I am trying to write a Dockerfile
that builds a container that leverages Databricks Conenect. So, I need to set-up and install Databricks Connect through Docker RUN
commands. I have the following:
FROM python:3.8
COPY requirements.txt /tmp/
RUN apt-get update\
&& apt-get install software-properties-common -y\
&& apt-get update\
&& apt-add-repository "deb http://security.debian.org/debian-security stretch/updates main"\
&& apt-get update\
&& apt-get install openjdk-8-jdk -y
RUN pip install --requirement /tmp/requirements.txt\
&& databricks-connect configure\
&& databricks-connect test
as a simplified example that produces my problem. The step: databricks-connect configure
prompts for license acceptance with default N
, and so throws the following error:
...
#14 1.345 Do you accept the above agreement? [y/N] Traceback (most recent call last):
#14 1.346 File "/usr/local/bin/databricks-connect", line 8, in <module>
#14 1.346 sys.exit(main())
#14 1.346 File "/usr/local/lib/python3.8/site-packages/pyspark/databricks_connect.py", line 281, in main
#14 1.346 configure()
#14 1.346 File "/usr/local/lib/python3.8/site-packages/pyspark/databricks_connect.py", line 119, in configure
#14 1.346 accept = input().strip()
#14 1.346 EOFError: EOF when reading a line
------
executor failed running [/bin/sh -c databricks-connect configure]: exit code: 1
How can I accept this automatically as part of the Docker build?

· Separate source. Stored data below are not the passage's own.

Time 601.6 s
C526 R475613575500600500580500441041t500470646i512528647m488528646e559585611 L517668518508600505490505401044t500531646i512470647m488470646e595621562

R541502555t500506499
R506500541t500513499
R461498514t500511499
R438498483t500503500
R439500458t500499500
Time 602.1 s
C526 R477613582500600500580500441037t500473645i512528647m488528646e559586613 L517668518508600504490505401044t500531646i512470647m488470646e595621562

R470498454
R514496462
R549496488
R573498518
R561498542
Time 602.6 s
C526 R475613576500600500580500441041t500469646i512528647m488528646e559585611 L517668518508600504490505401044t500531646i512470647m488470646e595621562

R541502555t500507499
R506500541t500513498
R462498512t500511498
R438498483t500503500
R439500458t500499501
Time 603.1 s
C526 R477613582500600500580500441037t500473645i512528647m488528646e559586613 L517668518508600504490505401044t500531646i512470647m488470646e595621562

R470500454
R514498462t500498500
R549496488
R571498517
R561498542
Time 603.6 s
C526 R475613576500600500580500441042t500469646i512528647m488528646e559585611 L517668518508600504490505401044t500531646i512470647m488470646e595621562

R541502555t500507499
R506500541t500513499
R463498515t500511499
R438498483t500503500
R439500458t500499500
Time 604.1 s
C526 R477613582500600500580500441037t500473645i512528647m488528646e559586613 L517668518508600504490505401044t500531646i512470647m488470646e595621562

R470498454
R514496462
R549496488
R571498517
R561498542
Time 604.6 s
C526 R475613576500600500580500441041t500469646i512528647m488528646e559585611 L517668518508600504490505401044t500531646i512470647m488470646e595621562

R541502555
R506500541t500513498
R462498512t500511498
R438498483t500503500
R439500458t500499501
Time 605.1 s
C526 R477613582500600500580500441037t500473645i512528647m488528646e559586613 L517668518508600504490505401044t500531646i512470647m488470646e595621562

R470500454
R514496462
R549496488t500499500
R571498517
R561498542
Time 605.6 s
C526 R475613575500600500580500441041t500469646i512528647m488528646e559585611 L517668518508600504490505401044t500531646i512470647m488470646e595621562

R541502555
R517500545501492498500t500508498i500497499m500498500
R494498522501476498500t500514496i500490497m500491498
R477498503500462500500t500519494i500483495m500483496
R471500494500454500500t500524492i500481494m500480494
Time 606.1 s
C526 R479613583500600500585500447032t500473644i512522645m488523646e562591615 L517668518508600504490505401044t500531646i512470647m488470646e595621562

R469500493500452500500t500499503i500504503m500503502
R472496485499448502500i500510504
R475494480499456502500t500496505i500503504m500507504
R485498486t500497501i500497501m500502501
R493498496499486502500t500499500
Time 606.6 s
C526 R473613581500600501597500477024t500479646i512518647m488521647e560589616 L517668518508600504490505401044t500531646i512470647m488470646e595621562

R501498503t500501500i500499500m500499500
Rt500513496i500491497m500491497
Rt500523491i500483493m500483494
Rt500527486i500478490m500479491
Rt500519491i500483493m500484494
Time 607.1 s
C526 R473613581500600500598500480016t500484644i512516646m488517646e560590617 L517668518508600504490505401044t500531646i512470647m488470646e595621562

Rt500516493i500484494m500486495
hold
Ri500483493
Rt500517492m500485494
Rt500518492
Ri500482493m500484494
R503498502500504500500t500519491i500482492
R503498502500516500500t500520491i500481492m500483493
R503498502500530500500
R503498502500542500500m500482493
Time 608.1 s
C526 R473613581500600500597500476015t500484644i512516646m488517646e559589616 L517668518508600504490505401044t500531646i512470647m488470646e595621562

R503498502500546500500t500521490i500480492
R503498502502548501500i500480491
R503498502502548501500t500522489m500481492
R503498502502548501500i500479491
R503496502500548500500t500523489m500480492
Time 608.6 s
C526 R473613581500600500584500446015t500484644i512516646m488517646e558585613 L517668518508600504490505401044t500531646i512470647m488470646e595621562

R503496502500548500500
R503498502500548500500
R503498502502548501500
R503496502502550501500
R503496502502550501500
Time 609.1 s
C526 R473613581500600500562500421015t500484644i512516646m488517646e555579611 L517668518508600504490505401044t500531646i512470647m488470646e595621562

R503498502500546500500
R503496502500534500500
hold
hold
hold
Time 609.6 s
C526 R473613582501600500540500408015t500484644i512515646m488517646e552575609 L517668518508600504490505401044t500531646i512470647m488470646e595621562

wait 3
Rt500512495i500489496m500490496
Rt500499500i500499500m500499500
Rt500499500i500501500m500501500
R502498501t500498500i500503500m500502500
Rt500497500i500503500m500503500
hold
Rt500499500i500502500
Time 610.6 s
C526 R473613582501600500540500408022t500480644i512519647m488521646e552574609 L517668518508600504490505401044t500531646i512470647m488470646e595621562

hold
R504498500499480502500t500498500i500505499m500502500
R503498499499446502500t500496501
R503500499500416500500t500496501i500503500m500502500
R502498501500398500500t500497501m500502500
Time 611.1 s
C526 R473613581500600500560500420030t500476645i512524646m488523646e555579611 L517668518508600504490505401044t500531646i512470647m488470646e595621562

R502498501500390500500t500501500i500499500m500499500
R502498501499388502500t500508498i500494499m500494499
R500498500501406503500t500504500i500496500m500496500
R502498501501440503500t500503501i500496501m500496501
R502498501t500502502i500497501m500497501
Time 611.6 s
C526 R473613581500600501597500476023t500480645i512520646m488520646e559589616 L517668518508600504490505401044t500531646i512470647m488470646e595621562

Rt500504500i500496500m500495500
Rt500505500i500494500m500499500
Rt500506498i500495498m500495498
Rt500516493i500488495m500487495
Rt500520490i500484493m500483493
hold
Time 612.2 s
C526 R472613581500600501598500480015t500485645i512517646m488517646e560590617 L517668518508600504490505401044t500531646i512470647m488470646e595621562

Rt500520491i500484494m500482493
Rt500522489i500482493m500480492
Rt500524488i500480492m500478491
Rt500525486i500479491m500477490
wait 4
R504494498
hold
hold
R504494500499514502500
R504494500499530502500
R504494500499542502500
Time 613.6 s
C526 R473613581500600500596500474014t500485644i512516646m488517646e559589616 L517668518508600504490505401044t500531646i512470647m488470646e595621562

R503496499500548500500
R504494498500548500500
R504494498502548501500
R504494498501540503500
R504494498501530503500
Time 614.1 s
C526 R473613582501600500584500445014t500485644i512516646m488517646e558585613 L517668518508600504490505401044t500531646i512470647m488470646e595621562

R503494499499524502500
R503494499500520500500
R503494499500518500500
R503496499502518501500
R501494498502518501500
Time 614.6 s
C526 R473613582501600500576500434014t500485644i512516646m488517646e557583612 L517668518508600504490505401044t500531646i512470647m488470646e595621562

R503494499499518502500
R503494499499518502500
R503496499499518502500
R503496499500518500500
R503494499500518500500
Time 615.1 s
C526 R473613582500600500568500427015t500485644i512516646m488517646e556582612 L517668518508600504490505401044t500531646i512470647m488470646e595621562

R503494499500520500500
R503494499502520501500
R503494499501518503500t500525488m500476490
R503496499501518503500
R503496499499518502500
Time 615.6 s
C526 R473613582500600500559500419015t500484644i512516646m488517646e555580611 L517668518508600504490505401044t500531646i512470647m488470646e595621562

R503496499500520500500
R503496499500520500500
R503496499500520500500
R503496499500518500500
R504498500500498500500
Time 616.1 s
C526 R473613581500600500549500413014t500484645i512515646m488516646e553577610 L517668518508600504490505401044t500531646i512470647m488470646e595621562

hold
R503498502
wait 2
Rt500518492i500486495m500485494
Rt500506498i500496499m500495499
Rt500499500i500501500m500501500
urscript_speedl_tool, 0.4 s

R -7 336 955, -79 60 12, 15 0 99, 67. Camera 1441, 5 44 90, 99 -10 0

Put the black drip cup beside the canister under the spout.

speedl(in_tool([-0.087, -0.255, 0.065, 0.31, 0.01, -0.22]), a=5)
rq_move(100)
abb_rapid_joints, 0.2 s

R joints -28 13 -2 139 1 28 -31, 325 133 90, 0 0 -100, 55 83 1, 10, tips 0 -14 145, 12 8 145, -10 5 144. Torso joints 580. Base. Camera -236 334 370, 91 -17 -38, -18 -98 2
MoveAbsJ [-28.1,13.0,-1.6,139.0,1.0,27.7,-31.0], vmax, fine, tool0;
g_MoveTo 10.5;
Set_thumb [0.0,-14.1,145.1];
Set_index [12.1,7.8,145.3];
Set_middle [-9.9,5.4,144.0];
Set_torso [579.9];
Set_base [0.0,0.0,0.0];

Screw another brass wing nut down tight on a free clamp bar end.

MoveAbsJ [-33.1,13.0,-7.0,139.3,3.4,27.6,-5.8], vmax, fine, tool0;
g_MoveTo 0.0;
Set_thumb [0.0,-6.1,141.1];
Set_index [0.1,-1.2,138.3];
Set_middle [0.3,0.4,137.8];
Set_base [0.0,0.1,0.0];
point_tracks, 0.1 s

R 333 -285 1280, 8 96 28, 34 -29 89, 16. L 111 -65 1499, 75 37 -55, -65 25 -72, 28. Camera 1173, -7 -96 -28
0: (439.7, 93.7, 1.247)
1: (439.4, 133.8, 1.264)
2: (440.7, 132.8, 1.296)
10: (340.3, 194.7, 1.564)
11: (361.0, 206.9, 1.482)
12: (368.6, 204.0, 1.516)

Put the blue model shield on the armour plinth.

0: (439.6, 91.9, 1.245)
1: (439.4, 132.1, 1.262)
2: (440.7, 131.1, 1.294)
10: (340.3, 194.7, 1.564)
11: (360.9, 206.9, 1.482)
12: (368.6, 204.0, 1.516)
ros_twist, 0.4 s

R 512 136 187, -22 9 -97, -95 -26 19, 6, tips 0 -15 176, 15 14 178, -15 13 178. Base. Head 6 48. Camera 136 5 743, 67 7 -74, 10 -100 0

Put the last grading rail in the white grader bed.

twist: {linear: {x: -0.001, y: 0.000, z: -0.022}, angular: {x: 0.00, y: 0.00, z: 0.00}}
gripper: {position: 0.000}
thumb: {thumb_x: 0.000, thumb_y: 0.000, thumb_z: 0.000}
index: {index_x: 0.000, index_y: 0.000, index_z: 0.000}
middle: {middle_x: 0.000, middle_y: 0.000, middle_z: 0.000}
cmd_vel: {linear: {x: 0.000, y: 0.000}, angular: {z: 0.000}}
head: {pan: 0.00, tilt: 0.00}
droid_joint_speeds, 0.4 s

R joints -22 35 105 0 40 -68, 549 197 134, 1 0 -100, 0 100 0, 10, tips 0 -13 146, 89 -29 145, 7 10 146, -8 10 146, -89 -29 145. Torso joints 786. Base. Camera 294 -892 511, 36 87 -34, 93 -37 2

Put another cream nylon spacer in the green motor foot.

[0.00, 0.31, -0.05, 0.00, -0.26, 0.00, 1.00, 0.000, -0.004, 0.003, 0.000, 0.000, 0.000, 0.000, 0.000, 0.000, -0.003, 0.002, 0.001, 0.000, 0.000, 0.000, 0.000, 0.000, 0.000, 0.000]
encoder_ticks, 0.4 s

CodePudding user response:
You need to use something like this (stolen from this demo), because besides accepting the license terms, you also need to provide other parameters:
echo "y
$(databricks_host)
$(databricks_token)
$(cluster_id)
$(org_id)
15001" | databricks-connect configure
Or you can just generate ~/.databricks-connect
file that is just JSON:
{
"host": "https://host",
"cluster_id": "cluster",
"org_id": "org_id",
"port": "15001"
}